L’autre main de Vera, comme mue par sa propre volonté, glissa sur le ventre de Damián et s’arrêta, tremblante, sur la bosse qui tendait sa braguette. Elle la palpa par-dessus le jean. La bite était dure comme une pierre, épaisse, palpitant sous le tissu. Elle referma la main sur ce volume et serra, et Damián laissa échapper un gémissement grave contre son téton.

—Putain, oui, touche-la —lui demanda-t-il, la bouche pleine de sein.

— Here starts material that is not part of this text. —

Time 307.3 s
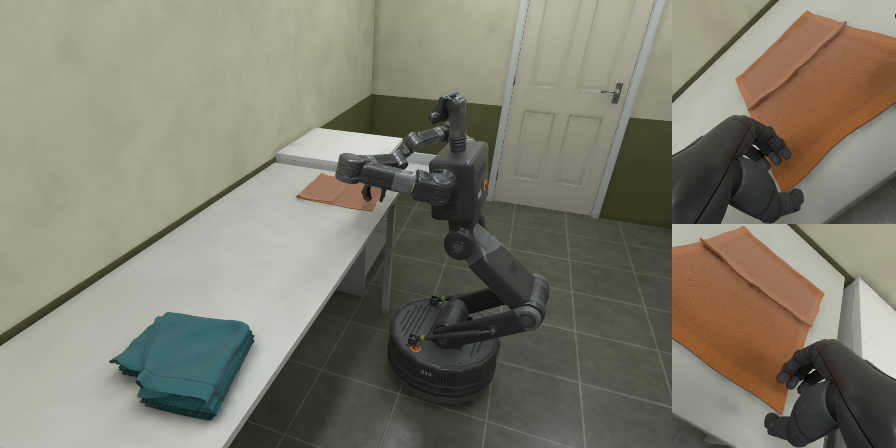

Vera le frotta au-dessus du pantalon, la respiration de plus en plus hachée. La bite de son beau-fils se dessinait entièrement sous sa main : le gland gonflé à la base de la hanche, la hampe épaisse descendant le long de la cuisse. Elle remarqua une petite tache humide sur le tissu, là où la pointe appuyait, et son con se contracta de pur désir. Les doigts de Damián, pendant ce temps, s’étaient glissés sous le bord de sa culotte et lui touchaient enfin la chair nue, glissant entre ses lèvres détrempées. Un doigt la parcourut de haut en bas, lentement, obscènement, puis s’arrêta pour jouer avec le clitoris gonflé.

—T’es bonne à baiser ici même —grogna-t-il—. Sur le sable, avec le soleil qui se lève. Tu te laisserais faire ? Hein ? Tu me laisserais te la mettre ?

Ces mots, dits comme ça, avec une telle crudité, furent à la fois un seau d’eau glacée et un coup de fouet enflammé. Vera se vit soudain, la jupe remontée jusqu’à la taille, la culotte écartée, le fils de son mari sur le point de la prendre en pleine plage. Elle se vit chevaucher son beau-fils. Elle se vit haleter le mauvais prénom. Et tout le plaisir qui la débordait se mua, en une seconde, en panique.

Après cette série de baisers et de caresses, elle se dégagea soudain.

—Pardon, Damián, moi je ne… ! —balbutia-t-elle, retirant sa main d’entre ses jambes, tirant la robe vers le bas de doigts maladroits, stoppant net, sentant le vertige qui grandissait en elle la pousser vers un gouffre qui l’effrayait.

—Calme-toi, ce n’est rien… —dit-il, coupable d’avoir commencé quelque chose qu’ils ne pouvaient pas finir, même si la bite dans son pantalon continuait de pulser affreusement et qu’il avait du mal à respirer.

Le remords les envahit pour s’être laissés emporter par cette nuit folle, et ils ne surent pas quoi se dire ensuite. Vera remit en place la bretelle de sa robe, passa la main dans ses cheveux ébouriffés, sentit avec honte l’humidité poisseuse entre ses cuisses et évita de le regarder. Damián réajusta comme il put la bosse dans son jean et inspira profondément deux ou trois fois, le regard perdu sur la mer.

Damián se leva et lui tendit la main en silence pour reprendre le chemin de la maison. Quand ils s’approchèrent de la moto, Vera refusa.

—Avec toi sur la moto ? Même pas en rêve ! Tu as dit zéro alcool, tu te souviens ?

—T’inquiète, ma belle. J’ai arrêté de boire depuis un moment et j’irai doucement, je te le promets ! —insista-t-il.

Elle l’examina avec suspicion, laissant à peine se courber la commissure de ses lèvres.

—T’es sûr ?

Damián se contenta d’imiter sa moue et tourna un peu la tête, l’invitant à monter d’un geste silencieux.

—Allez, monte !

Vera regarda la plage une dernière fois, où le soleil mettait déjà le feu à la ligne de mer, et sut qu’aucun des deux ne rentrerait tout à fait le même qu’en partant. Elle s’installa derrière lui, passa les bras autour de sa taille et posa sa joue contre son dos tandis que le moteur rugissait et que la promenade déserte commençait à défiler sous les roues. À chaque cahot, son con encore palpitant frottait la selle, et elle sentit que cette chaleur ne s’éteindrait pas, même en allant se doucher.